Figure 2. — Selected protein targets. Schematic representation of autophagy initiation, highlighting the selected target proteins and their function in autophagy.

We did not consider modified peptides in the current variant of the assay; however, as several of the monitored peptides have been reported to potentially carry PTMs (Table S2), quantification accuracy of respective source proteins might be affected. To test if PTMs of peptides potentially influence protein quantification accuracy, we checked the pairwise correlations of peptides from the same source proteins and found in general a good correlation, with a median correlation coefficient > 0.82 in all experiments (Figure S1). The few peptide pairs which showed a correlation of less than 0.5 were in general linked to very low abundant signals, indicating that the low correlation is likely due to technical/biological noise. As PTMs are commonly sub-stoichiometric and only a small percentage of a given peptide might actually carry the respective PTM, and as we did not inhibit PTM removing enzymes such as phosphatases and deubiquitinases, we conclude that modifications of the used peptides if at all play only a minor influence and should not affect quantification accuracy of listed proteins.

Robustness of the assay compared to standard MS workflows and in a biological context

Amino acid starvation is a strong and commonly used autophagy inducing stimulus. Coupling it to bafilomycin A₁ (BafA1) treatment, which inhibits V-type proton-ATPases blocking lysosomal degradation [5], enables to measure the accumulation of autophagosomal cargo that would be degraded in the absence of BafA1 treatment. To assess the reproducibility of our approach and compare it to standard shotgun proteomics approaches, A549 cells were starved for amino acids in Hanks’ Balanced Salt Solution (HBSS) with and without BafA1 for 2 h, samples processed as outlined above, and resulting peptide mixtures were measured on the same LC-MS/MS system comparing PRM-based targeted proteomics to Data-Dependent Acquisition (DDA)-, and Data-Independent Acquisition (DIA)-based discovery proteomics (n = 3 technical replicates per treatment). Out of the 37 protein targets of the assay, 30 could be identified and quantified with a signal above the LOQ in a minimum of one sample using PRM. Standard DIA measurements identified 17 of these proteins and DDA identified 7 (Figure 3A). When it comes to quantification, DDA measurements resulted in large coefficients of variation (CVs). Normalized DDA measurements using the MaxLFQ algorithm [45] performed surprisingly well with an average CV of 8.5%; however, only 7 proteins were retained and depending on the protein the CV might be significantly higher (max. value of 44%). Not surprisingly, targeted proteomics developed with specific targets in mind outperformed the other approaches when measuring those targets. In terms of reproducibility, PRM measurements produced an average CV across conditions of 4.8% with most proteins being below 10% (Figure 3B).

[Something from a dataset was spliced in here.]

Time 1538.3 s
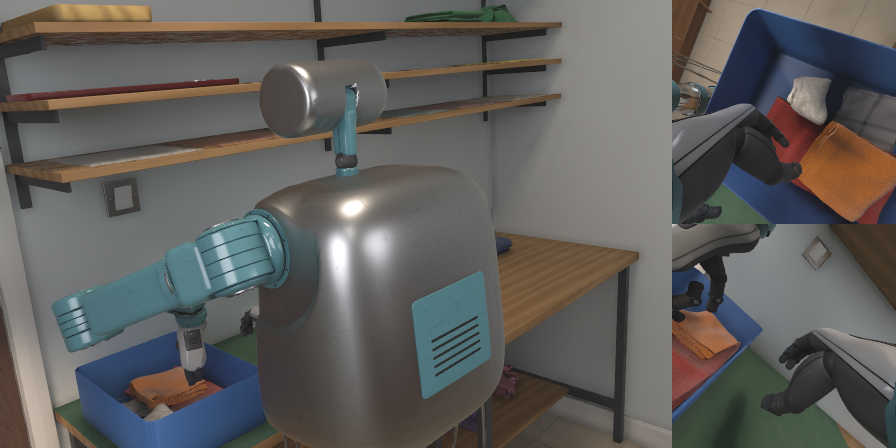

Figure 3. — Methods comparisons and measurements of CVs. (A) Euler plot of target proteins quantified in a minimum of one condition in DIA (Spectronaut normalization), DDA (MaxLFQ) and PRM. (B) Average coefficients of variations at the protein level across HBSS and HBSS + BafA1 treatments using different quantification methods. Single values are represented by black dots. (C–E) Average peptides coefficients of variations distribution within biological replicates (d). Detailed data from both lowest and highest CV producing peptides derived from (c) ATG3 and (e) STBD1, respectively, are shown as examples. (F) peptide CVs across biological replicates, representing biological variation and variation introduced by sample preparation.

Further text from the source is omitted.